Sunday, October 30, 2016

The Donald Chronicles: Hysteria Amplified

Saturday saw the Clinton campaign add some edge to their demands for FBI Comey to clear things up, even as news spread that Comey had ignored Justice Department guidelines and a reportedly even a direct request from the AG in sending his letter that started all this speculation.  Experienced prosecutors are among the baffled.  A Guardian story is headlined: FBI stands guilty of an overtly political act at a crucial moment. 

Senior congressional Dems also pressed Comey to provide immediate answers: They called into question whether the FBI had “even obtained or reviewed” material from the Weiner device, implying that Comey had prioritized his political position ahead of the facts of the case. Challenging Comey to begin the fateful final full week of the election campaign with additional disclosures, the senators wrote that to do otherwise would be “irresponsible and a disservice to the American people”.

Wrote NYTimes columnist Frank Bruni: "This entire election is being conducted in the key of hysteria, and Comey just found a way to amplify that ugly music."

And there's the timing.  As Nate Silver tweeted: "The FBI story also broke at the exact time when the media was eager for a dramatic twist/complication in the "Clinton coasts" narrative."

But some hint of prosperity always brings out the worst in the Donald.  He continued making inflammatory statements and charges, not only about this tempest in a teapot (worse than Watergate indeed) but suggesting that election officials will throw away mail-in ballots "if they don't like them."

Trump's inflammatory talk about the election has already led to the first documented case of voter fraud--a woman in Iowa attempted to vote twice--for Trump, because she believed the Donald that the election is rigged and she was afraid that her vote would be changed to Clinton.

And things continue to trend ugly at Trump events, with anti-Semitic chants and other threatening behavior.  Trump saw members of his crowd upset about a black man in their midst,  then Donald accused him from the stage of being a paid protestor and encouraged security to take him out of the rally, which they did.  It soon turned out that the man was a Trump supporter.

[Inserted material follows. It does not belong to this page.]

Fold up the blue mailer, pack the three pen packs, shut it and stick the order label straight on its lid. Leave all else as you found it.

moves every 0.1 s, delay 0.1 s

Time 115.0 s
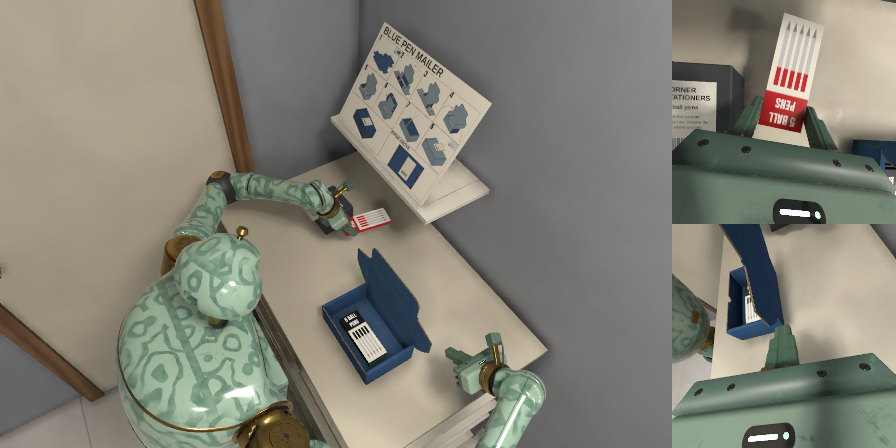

And if the Comey enigma has added some uncertainty by motivating Trump voters (although the Clinton campaign may have more cards to play in that regard), it hasn't done anything to even begin to repair the profound damage the Republican party has inflicted on itself, as that sort of story continues to come out.

Nobody knows yet if this email story has staying power, although it clearly will be the focus of the Sunday noise shows. First reaction won't show up in polls until midweek and if Clinton's numbers go down, election day becomes more of a drama.

 Nate Silver outlined four possible Clinton campaign responses Saturday morning, and by evening it was clear that #2 was in operation as well as #1, with the possibility of #4 to come.  But how the Clinton campaign deals with this may say a lot about a Clinton presidency.  Clinton herself was up to the challenge of the debates.  Now we'll see if she, her campaign and the Dems are up to this one.